Let me try to clear out a bit of what I think is the big issue, and the reason I don’t like Nuke Indie. And also bring just a different perspective.
I completely understand how The Foundry protects the product for being used in studios pipelines. But as a freelancer sometimes you deliver a shot or several shots, and the client requests changes after a long period and for whatever reason the artist using an Nuke Indie may not be available, and then it becomes a real problem. I faced this not too long ago and not for the first time. I had to redo a lot of work, because of it, and there is no workaround.
I won’t actually get to deep into pricing perspectives because I live in Brazil where the currency is near 6 to 1, which means that a $ 630 (US pricing) in Brazil is R$ 2.665 (exactly the value right now). There are friends of mine that don’t have house rent this expensive, and I’m not exaggerating at all.

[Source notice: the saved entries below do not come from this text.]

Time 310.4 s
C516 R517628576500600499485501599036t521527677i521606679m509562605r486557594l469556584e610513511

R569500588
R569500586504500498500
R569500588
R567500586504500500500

Not sure I made any sense, but I just wanted to share my thoughts.
Thanks for the additional perspective. And you’re doing fine, English isn’t the first language of quite a few folks here, myself included.
The scenario you describe with the client wanting changes some time after, and the original freelance artist not being available - that’s not a tool problem.
When a client chooses to work with freelance artists, they get a discounted price. It may be 30-50% less than what they would have paid a big studio for the same work. When they make that choice they accept a few trade-offs:
Apart from the experience level (and some freelancers have the same or even more experience that studio artists - some used to work for studios, and are now doing their own), there are some business considerations:
A freelancer is a single person, with that come risks. The freelancer may be out of business, may no longer be alive. Or he may be committed to another job. For whatever reason, as a business the freelancer has no backup or redundancy.
A freelancer also has inherent calendar limitations. If a deadline changes, or it turns out the project scope is much bigger than anticipated, but the deadline remains, there is no spare capacity to have two or more people work on the job. Some of these risks may also lead to the job not being completed the first go around.
A freelancer may not have as good an infrastructure or workflow discipline. No guarantee that the original project was backed up, or licenses required for the project may have expired. All kinds of scenarios.
And more of this. In the US we sometimes call that the ‘Bus Test’. Would your project get completed if the artists gets hit by a bus? In many cases the answer is no.
In short, the client optimized price and accepted certain risks. Now if they client later-on needs a change and the freelancer they worked with is not able to do that, this 100% on the client. They saved money and accepted that risk. The client then has to pay another artist to redo the work at full rate.
So this is not an issue with Nuke Indie. And it’s not your problem. It’s an opportunity for you to do business with the client now and get paid your normal rate. Or at least it should be that way.
In the current market in the US, with many more artists being freelance I actually see that as an opportunity - for groups of freelancers (or better individual artists) to get together and form virtual studios. These can provide clients with an in-between value product. It is still maybe at a 20% discount to the studio, but now includes redundancy, spare capacity, improved workflows, and possibly even some other infrastructure. But not a nice office to go to, or a fancy name they can say ‘our VFX was done by XZY’ which everyone is impressed with.
Regarding pricing of tools in international markets - that is a real issue, and that falls on Autodesk, Foundry and others, to make sure that to the extend possible tools are priced based on local market rates, not the US market.
What you are saying actually makes a lot of sense, I gotta say I loved the “Bus test” concept.
I couldn’t agree more regarding pricing, In fact I think only Adobe adapts prices locally.